Chilotans have lived off seafood since Darwin’s time. Darwin specifically mentioned their corrales, underwater hedges used to trap fish at low tide, although Don Carlos told us that modernized fishing techniques have mostly eliminated the traps. As Josh and I passed along the shore at low tide we saw colorful yellow-and-red fishing boats resting on the sand, waiting for a high tide to come and float them. Chiloé didn’t seem to have much of a commercial fleet, just a collection of small sixteen-foot wood-plank private boats, to be used whenever someone got hungry. Don Carlos had spent nearly ten minutes explaining to us how to make the island’s specialty food, so after visiting the museum we went to sample curanto, a dish of mussels, clams, potato-and-flour cakes, and small slices of pork. We chose a restaurant overlooking the wharf, on a street painted by Martens in 1834. He had captured a dirt street and two-story wooden houses; now, convenience stores, restaurants, and a Goodyear tire shop, mostly built with concrete and corrugated metal, lined the paved route. I ordered the curanto and Josh ordered a salmon ceviche. “I think we’re basically breaking the first two huge rules of eating abroad,” Josh said as the waiter brought out my steaming plate of shellfish. “Mussels and raw fish—it could be a long night.”

It wasn’t. Soothed by the rhythm of a torrential downpour on our tin roof, we went to sleep early and woke up the next morning refreshed and ready for a hike.

On their first trip to the island, after a few weeks in Ancud, the Beagle’s crew had seen enough of winter in Chiloé. On July 13, the ship weighed anchor and tried to beat its way out into the Pacific against a rough swell. “We were all glad to leave Chiloé; at the time of year nothing but an amphibious animal could tolerate the climate,” Darwin wrote in his diary. But, characteristically optimistic, he looked forward to returning: “In summer, when we return, I dare say Chiloé will wear a more cheerful look.”

He proved prophetic. When the Beagle returned in November, “the island wore quite a pleasing aspect, with the sun shining brightly on the patches of cleared ground & dusky green woods.” After two months of survey work around the islands, Darwin set off on a trip to the rain-battered west coast of Chiloé, riding for Cucao, then and now the only inhabited part of the island’s west coast. Josh and I trailed along on an early morning bus. It rattled along on a winding gravel road, bumping past farmhouses and fields. We passed a massive commercial salmon farming operation called “Salmon Net” and then along the shore of a large lake.

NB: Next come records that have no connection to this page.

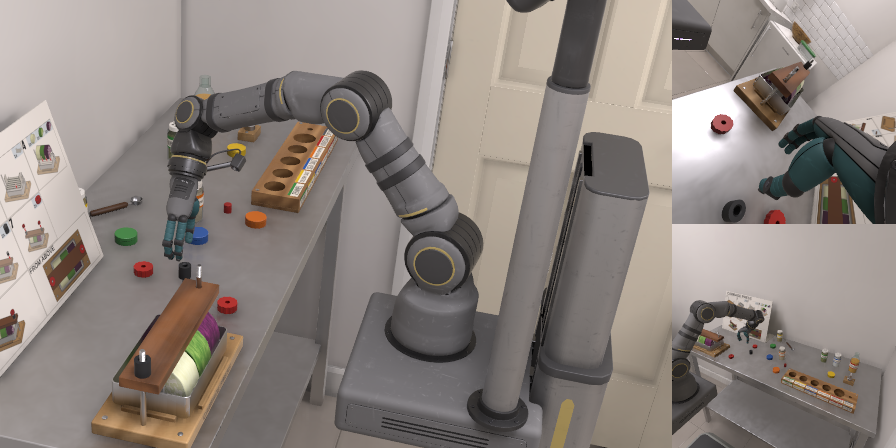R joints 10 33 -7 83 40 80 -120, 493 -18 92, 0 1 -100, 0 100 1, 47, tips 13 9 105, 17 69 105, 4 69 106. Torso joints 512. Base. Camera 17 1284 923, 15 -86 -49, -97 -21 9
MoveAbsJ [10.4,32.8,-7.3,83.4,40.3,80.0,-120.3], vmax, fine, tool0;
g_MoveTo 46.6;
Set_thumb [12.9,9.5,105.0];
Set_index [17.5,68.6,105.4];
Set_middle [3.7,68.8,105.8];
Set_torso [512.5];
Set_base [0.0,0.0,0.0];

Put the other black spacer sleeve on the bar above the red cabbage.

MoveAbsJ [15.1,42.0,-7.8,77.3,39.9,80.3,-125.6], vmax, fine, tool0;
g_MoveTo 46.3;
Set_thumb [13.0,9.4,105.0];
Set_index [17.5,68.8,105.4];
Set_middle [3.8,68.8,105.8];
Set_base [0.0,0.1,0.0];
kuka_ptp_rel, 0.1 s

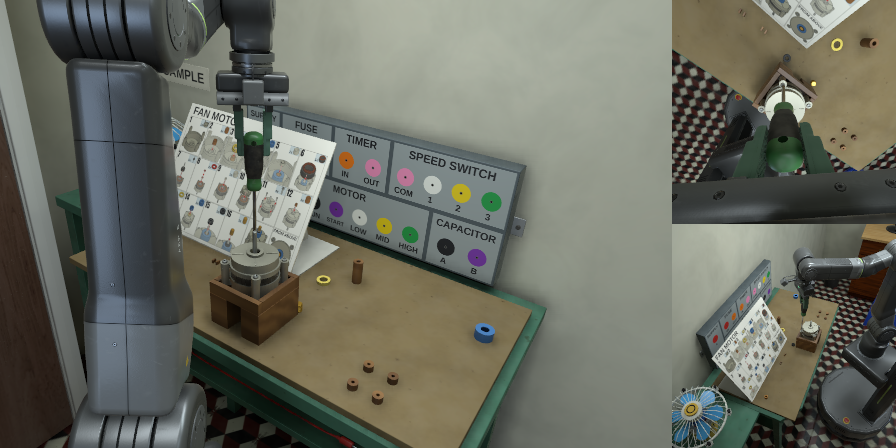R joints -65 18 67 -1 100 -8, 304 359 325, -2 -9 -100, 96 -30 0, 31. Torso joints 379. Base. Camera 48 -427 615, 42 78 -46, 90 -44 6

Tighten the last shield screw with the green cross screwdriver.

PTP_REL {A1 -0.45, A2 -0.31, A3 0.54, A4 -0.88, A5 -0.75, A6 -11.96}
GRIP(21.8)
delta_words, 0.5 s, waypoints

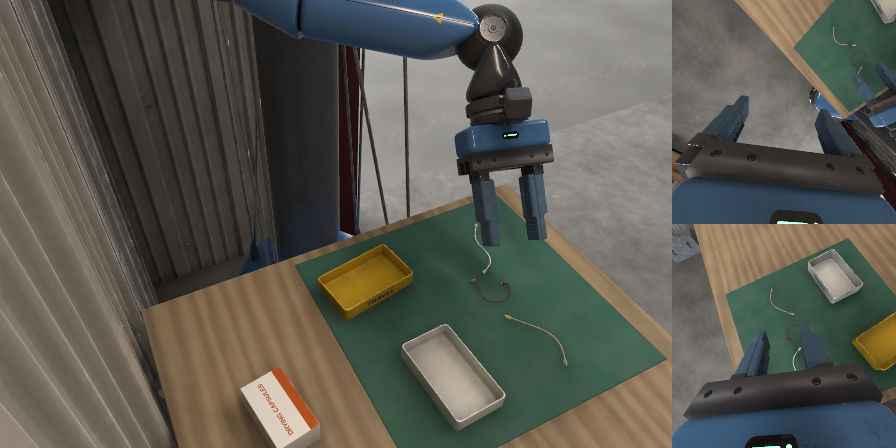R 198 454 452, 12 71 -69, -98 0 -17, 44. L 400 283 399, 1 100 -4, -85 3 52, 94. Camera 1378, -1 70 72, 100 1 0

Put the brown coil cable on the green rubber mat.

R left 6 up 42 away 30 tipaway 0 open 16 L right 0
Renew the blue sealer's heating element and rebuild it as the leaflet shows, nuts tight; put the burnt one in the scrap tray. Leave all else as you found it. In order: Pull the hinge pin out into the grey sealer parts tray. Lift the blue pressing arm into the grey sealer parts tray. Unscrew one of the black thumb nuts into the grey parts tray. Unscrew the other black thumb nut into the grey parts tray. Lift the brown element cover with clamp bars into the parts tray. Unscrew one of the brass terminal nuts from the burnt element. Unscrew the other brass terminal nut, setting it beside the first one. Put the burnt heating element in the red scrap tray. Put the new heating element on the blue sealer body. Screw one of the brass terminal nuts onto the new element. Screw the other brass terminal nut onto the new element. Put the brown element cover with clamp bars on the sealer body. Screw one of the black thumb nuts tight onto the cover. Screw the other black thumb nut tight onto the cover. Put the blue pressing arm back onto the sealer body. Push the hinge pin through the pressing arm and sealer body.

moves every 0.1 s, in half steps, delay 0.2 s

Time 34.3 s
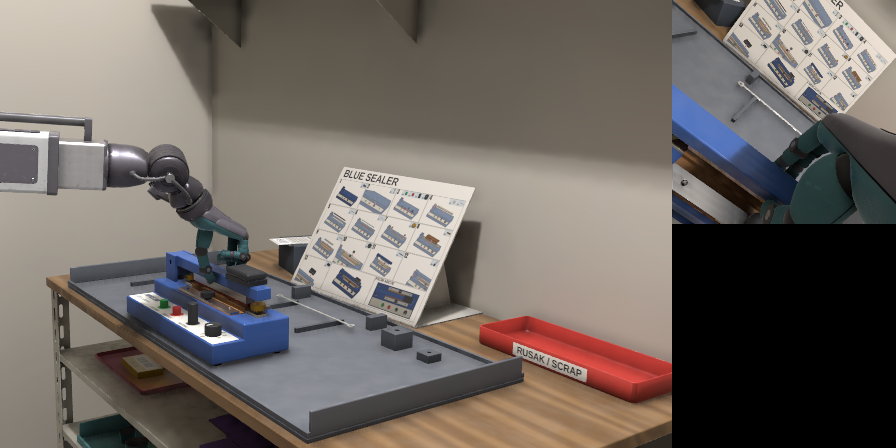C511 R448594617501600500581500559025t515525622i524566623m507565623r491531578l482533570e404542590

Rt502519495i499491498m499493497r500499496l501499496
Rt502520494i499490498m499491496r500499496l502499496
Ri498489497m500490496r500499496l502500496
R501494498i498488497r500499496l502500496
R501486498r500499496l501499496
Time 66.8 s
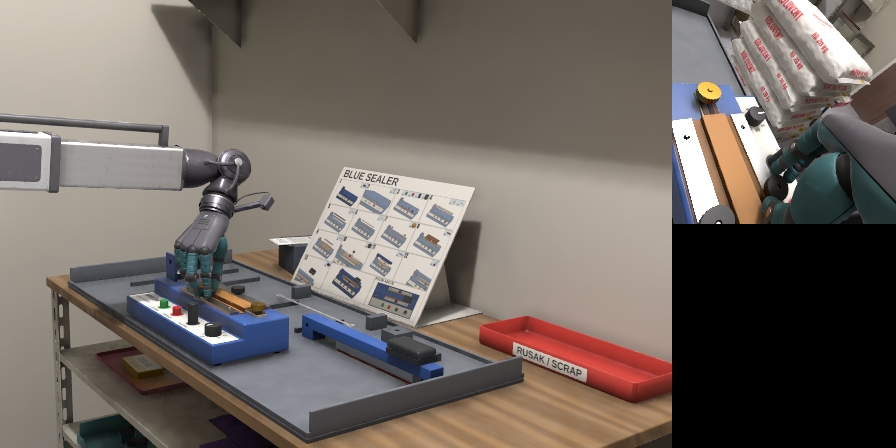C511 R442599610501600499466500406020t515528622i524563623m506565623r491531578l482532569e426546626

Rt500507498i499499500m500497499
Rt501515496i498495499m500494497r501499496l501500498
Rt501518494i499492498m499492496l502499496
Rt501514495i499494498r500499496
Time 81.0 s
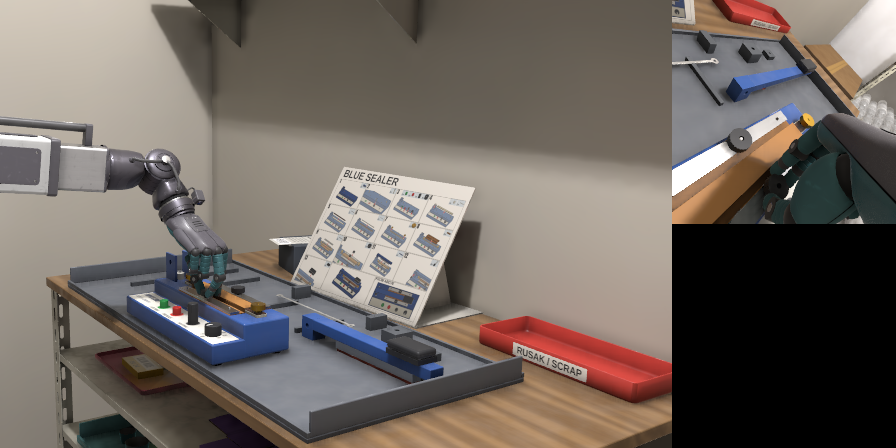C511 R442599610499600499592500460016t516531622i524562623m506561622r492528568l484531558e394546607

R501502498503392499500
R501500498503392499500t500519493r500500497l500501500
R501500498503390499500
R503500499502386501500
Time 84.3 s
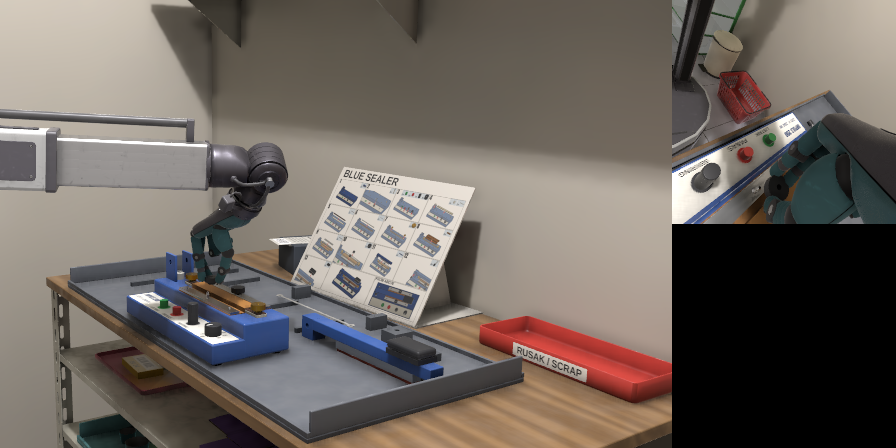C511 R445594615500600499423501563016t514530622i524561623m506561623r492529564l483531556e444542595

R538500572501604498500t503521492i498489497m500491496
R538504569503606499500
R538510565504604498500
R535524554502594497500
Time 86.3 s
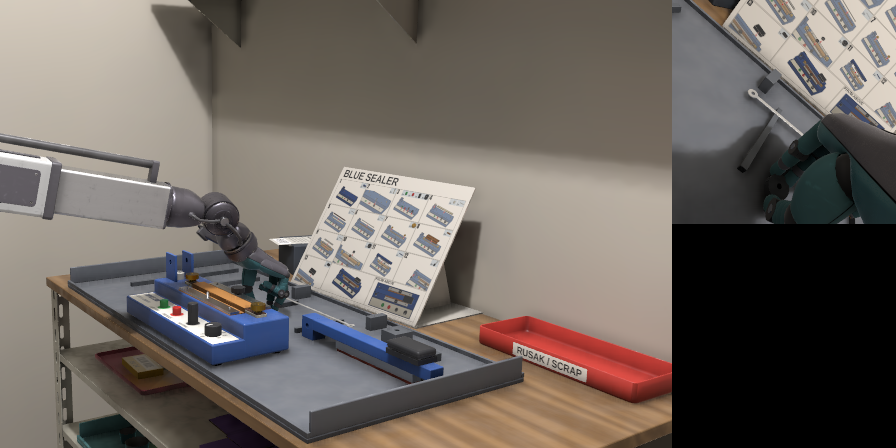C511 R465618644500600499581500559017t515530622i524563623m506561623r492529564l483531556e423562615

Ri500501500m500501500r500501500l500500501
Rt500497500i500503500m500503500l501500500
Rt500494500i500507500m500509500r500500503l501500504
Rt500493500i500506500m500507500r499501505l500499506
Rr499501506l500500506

A long cement bridge connected Cucao with the road to the rest of the island. A few closed-and-shuttered restaurants, including one called the “Darwin Rest Stop” were scattered around the entrance to the Chiloé National Park, which covered much of the coastline between Cucao and Ancud to the north. Josh and I hopped off at the park headquarters and hiked out toward the ocean, crossing a stile over a barbed-wire fence.

As we walked, the thick, dark forest faded into a series of sloping gray dunes dotted with scrubby low bushes and reedy, tough clumps of grass. Heavy clouds took most of the color out of the vegetation, rendering everything in shades of gray. The weather seemed indecisive, unsure whether to rain or not, overcast skies misting and dripping but never pouring or drying up. I mentioned this to Josh and he disagreed. “It looks pretty decidedly overcast to me,” he grumbled.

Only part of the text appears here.